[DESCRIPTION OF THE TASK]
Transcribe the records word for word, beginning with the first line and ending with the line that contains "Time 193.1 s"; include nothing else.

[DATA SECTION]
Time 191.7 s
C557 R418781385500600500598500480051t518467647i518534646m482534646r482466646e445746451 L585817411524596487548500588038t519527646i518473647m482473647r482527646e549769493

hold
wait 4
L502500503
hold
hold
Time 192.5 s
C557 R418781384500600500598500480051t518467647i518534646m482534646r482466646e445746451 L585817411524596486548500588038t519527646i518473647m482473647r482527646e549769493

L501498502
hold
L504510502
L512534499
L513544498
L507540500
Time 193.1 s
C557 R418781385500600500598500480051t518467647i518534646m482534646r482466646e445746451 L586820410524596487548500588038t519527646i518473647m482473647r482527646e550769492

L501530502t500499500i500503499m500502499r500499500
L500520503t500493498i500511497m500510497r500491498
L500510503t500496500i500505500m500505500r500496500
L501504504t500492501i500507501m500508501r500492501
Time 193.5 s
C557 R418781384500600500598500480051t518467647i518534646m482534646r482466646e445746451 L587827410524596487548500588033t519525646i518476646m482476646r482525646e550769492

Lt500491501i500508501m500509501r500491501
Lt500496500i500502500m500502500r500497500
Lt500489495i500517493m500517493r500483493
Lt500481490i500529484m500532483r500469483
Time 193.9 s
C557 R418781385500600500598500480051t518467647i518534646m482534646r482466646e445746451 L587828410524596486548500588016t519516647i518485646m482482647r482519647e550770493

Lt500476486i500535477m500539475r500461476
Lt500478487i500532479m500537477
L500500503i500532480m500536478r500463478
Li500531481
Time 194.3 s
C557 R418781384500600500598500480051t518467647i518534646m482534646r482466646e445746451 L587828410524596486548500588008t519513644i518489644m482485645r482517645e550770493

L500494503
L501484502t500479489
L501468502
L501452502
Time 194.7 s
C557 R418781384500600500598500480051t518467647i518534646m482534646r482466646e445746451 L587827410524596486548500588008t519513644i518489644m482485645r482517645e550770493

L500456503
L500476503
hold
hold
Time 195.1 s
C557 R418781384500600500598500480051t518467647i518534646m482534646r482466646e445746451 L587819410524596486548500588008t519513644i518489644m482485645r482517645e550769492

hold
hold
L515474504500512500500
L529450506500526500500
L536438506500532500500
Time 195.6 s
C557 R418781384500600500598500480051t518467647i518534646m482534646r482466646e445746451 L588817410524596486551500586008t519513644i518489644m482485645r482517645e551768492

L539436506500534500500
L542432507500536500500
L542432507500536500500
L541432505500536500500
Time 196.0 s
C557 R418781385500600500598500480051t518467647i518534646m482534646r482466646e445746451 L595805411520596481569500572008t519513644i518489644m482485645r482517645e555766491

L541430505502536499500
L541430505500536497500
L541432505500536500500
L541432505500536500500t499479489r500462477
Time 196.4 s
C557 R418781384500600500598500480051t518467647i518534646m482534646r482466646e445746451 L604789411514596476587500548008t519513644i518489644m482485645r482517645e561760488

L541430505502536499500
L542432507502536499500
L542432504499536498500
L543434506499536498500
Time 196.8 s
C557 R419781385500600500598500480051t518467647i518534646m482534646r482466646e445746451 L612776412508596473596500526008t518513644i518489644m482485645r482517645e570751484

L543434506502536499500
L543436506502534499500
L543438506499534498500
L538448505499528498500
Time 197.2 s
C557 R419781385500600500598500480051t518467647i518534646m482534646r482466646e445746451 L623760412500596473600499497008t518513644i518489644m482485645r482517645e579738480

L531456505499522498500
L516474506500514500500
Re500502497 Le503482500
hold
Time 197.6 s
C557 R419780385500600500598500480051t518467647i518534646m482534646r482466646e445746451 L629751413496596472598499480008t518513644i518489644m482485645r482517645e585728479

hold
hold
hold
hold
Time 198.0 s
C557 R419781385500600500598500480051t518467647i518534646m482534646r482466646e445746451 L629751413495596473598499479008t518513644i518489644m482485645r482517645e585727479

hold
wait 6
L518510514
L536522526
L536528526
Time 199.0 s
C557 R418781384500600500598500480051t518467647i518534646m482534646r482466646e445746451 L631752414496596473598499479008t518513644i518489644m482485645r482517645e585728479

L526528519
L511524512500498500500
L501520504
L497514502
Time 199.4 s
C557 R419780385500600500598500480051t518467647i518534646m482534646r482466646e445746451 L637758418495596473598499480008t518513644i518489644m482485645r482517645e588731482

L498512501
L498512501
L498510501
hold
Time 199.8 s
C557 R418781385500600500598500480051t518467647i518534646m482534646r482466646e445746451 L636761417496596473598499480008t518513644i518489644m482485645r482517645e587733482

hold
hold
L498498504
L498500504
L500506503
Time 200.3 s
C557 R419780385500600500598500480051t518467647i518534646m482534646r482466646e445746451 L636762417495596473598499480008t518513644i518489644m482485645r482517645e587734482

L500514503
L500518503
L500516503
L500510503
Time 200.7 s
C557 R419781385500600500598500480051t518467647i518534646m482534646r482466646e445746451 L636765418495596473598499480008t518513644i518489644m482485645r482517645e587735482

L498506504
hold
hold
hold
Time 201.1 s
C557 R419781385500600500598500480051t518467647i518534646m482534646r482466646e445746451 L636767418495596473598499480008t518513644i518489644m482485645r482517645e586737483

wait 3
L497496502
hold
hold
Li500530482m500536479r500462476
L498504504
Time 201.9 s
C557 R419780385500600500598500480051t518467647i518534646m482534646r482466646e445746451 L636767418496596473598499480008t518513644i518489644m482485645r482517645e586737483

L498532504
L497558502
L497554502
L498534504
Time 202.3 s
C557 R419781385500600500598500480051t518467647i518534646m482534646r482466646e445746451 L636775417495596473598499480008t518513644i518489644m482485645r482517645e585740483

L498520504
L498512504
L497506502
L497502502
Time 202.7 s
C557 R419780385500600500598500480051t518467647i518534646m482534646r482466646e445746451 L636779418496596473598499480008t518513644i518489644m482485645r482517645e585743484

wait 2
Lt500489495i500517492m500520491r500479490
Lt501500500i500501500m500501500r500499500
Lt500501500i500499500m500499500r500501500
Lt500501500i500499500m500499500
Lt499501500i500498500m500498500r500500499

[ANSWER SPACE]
Time 191.7 s
C557 R418781385500600500598500480051t518467647i518534646m482534646r482466646e445746451 L585817411524596487548500588038t519527646i518473647m482473647r482527646e549769493

hold
wait 4
L502500503
hold
hold
Time 192.5 s
C557 R418781384500600500598500480051t518467647i518534646m482534646r482466646e445746451 L585817411524596486548500588038t519527646i518473647m482473647r482527646e549769493

L501498502
hold
L504510502
L512534499
L513544498
L507540500
Time 193.1 s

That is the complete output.